La congiura del silenzio. “Purtroppo non è cambiato nulla dal referendum del 23 giugno 2016 nel quale il 52% dei britannici ha votato per lasciare la Ue”, commenta la professoressa Catherine Gegout, docente di politica estera dell’Unione europea all’università di Nottingham; “esiste una specie di congiura del silenzio sugli svantaggi della Brexit. Neppure un quotidiano progressista come il “Guardian” ha il coraggio di dire chiaramente che sarebbe un vantaggio per la Gran Bretagna rientrare in Europa né questa battaglia viene sostenuta dal Partito laburista. Per non parlare dei tanti tabloid vicini al partito conservatore che celebrano ancora la sovranità nazionale britannica riconquistata”.

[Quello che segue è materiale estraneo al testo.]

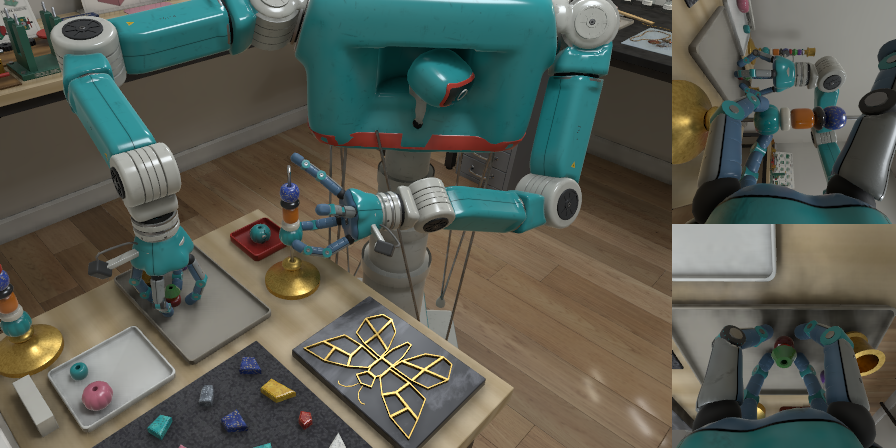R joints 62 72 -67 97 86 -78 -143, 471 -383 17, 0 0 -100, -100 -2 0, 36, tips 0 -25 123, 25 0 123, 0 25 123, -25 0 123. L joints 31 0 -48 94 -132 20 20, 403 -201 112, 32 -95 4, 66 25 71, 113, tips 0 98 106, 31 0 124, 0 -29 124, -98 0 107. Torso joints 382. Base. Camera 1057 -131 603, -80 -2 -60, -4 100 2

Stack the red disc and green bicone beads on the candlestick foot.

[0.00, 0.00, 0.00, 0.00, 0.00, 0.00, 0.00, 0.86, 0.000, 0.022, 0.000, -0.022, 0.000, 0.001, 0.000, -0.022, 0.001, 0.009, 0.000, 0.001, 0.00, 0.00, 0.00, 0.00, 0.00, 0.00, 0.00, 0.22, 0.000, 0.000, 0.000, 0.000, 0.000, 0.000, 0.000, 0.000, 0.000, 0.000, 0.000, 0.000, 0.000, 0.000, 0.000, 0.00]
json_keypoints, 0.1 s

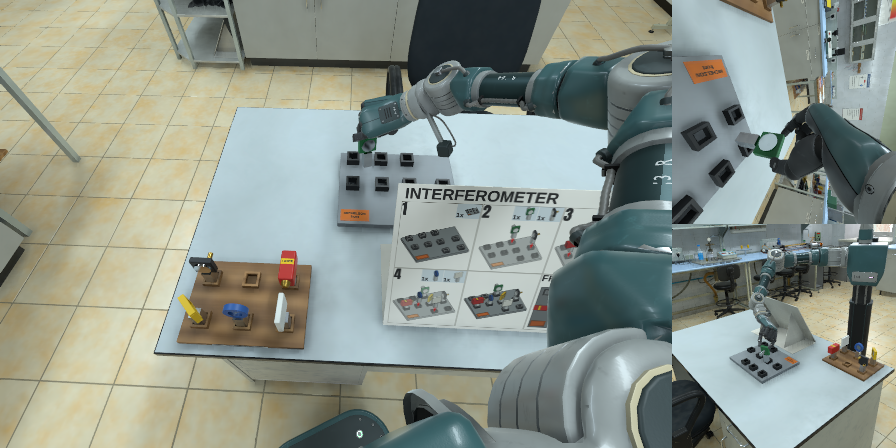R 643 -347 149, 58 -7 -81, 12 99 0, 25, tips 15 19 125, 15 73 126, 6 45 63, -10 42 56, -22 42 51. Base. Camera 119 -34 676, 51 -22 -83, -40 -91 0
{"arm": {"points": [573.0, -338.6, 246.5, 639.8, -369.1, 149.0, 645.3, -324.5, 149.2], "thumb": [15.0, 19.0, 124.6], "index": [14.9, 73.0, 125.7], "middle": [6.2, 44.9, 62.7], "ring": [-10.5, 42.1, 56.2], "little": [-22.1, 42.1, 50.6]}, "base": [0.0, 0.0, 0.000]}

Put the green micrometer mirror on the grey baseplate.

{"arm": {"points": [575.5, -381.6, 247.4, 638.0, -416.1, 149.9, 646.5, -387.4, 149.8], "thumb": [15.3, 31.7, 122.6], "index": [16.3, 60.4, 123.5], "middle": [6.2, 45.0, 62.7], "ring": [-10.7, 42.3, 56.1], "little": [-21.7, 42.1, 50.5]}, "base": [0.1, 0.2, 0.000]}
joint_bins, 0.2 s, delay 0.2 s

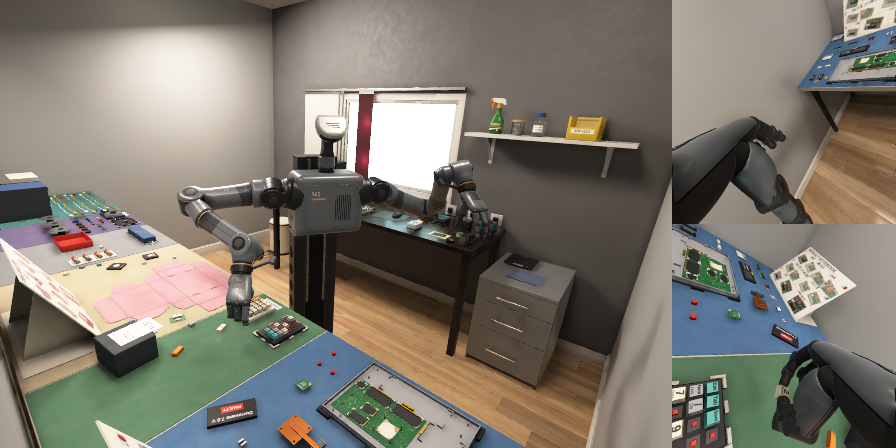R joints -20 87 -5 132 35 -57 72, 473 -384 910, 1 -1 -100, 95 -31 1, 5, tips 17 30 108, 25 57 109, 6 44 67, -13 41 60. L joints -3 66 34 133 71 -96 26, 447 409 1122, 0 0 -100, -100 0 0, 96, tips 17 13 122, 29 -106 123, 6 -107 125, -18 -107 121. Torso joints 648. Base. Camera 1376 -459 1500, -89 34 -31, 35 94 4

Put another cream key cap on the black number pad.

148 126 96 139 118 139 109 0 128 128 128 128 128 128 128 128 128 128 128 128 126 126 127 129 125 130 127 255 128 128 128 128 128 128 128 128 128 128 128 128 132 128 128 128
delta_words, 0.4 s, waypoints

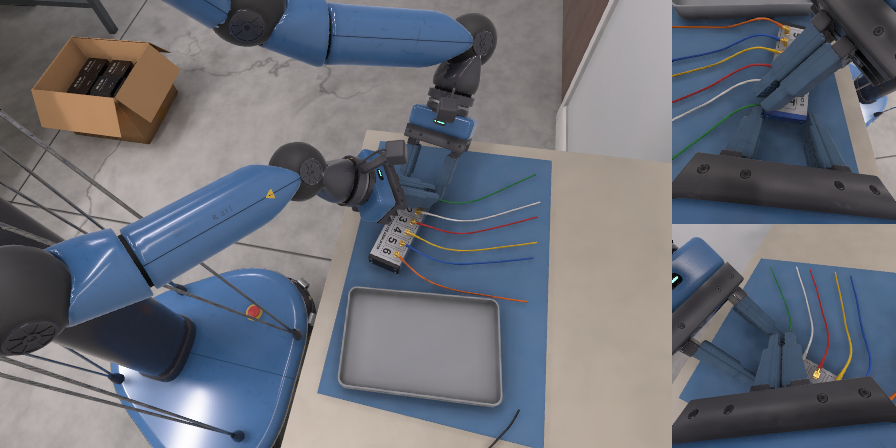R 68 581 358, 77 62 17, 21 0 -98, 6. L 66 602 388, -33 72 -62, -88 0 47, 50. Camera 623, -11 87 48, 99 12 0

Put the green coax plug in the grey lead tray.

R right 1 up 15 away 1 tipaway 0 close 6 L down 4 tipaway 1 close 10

Di male in peggio? L’esperta spiega come i suoi studenti del primo anno non sappiano nulla sull’Unione europea mentre “cinque anni fa, prima del referendum, avevano una conoscenza, per quanto limitata, delle istituzioni europee”. Il motivo? “Gli insegnanti delle scuole medie e superiori, già in difficoltà a trovare tempo per tutte le altre materie, hanno deciso di ignorare l’Europa. Dobbiamo solo sperare che l’inverno che ci aspetta, che si preannuncia pieno di disagi, faccia salire la percentuale di coloro che sono convinti che l’uscita dalla Ue sia stata uno sbaglio. Se poi, come sembra, il premier Boris Johnson invocherà l’articolo 16 del protocollo nordirlandese, firmato con la Ue, che gli consente di fare marcia indietro sul confine avviato tra l’Irlanda del Nord e Regno Unito, l’Unione europea sarà costretta a introdurre tariffe commerciali sulle merci britanniche che potrebbero rendere difficile per la Gran Bretagna esportare nel mercato europeo, che rappresenta il 50% di tutto l’export del Regno Unito. Gli effetti negativi della Brexit sulla vita dei britannici sono destinati ad aumentare”.